在matplotlib中获取带有hexbin的bin坐标

时间:2012-10-18 09:11:17

标签: python matplotlib histogram

我使用matplotlib的方法hexbin来计算我的数据的2d直方图。 但我想得到六边形中心的坐标,以便进一步处理结果。

我在结果上使用get_array()方法获取了值,但我无法弄清楚如何获取bin坐标。

我尝试计算它们给定的箱数和我的数据范围,但我不知道每个方向的确切箱数。 gridsize=(10,2)应该做的伎俩,但它似乎不起作用。

有什么想法吗?

3 个答案:

答案 0 :(得分:18)

我认为这很有效。

from __future__ import division
import numpy as np
import math
import matplotlib.pyplot as plt

def generate_data(n):
    """Make random, correlated x & y arrays"""
    points = np.random.multivariate_normal(mean=(0,0),
        cov=[[0.4,9],[9,10]],size=int(n))
    return points

if __name__ =='__main__':

    color_map = plt.cm.Spectral_r
    n = 1e4
    points = generate_data(n)

    xbnds = np.array([-20.0,20.0])
    ybnds = np.array([-20.0,20.0])
    extent = [xbnds[0],xbnds[1],ybnds[0],ybnds[1]]

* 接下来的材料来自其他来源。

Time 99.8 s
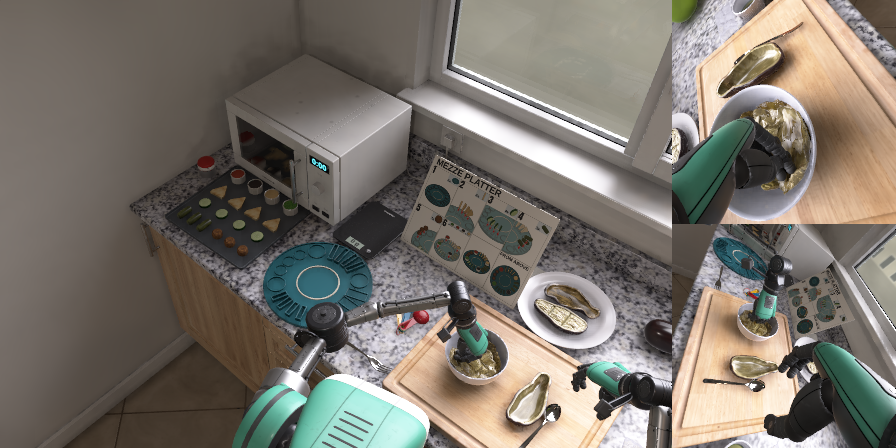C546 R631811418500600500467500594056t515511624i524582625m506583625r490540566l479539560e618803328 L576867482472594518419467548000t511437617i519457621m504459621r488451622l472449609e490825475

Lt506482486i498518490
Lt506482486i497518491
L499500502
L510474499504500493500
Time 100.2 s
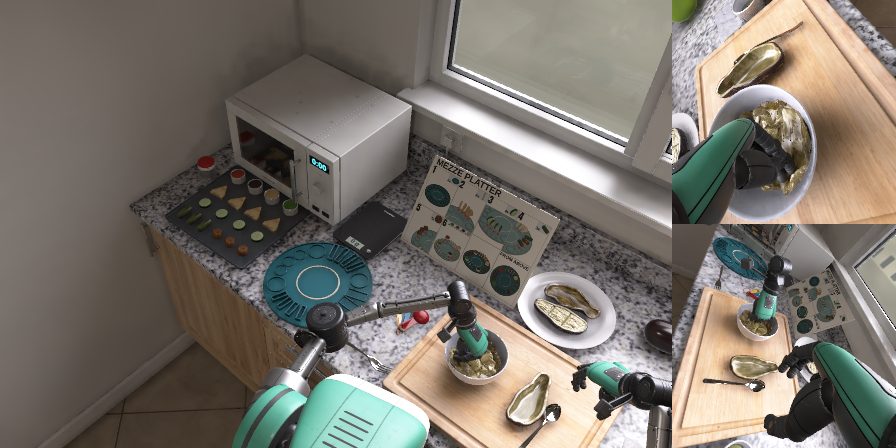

    fig=plt.figure(figsize=(10,9))
    ax = fig.add_subplot(111)
    x, y = points.T
    # Set gridsize just to make them visually large
    image = plt.hexbin(x,y,cmap=color_map,gridsize=20,extent=extent,mincnt=1,bins='log')
    # Note that mincnt=1 adds 1 to each count
    counts = image.get_array()
    ncnts = np.count_nonzero(np.power(10,counts))
    verts = image.get_offsets()
    for offc in xrange(verts.shape[0]):
        binx,biny = verts[offc][0],verts[offc][1]
        if counts[offc]:
            plt.plot(binx,biny,'k.',zorder=100)
    ax.set_xlim(xbnds)
    ax.set_ylim(ybnds)
    plt.grid(True)
    cb = plt.colorbar(image,spacing='uniform',extend='max')
    plt.show()

enter image description here

答案 1 :(得分:2)

我很想确认Hooked使用get_offsets()的代码是否有效,但是我尝试了几次上述代码的迭代来检索中心位置,正如Dave所说,get_offsets()仍然是空的。我找到的解决方法是使用非空的' image.get_paths()'选项。我的代码采用均值来寻找中心,但这意味着它只是一个更长的时间,但确实有效。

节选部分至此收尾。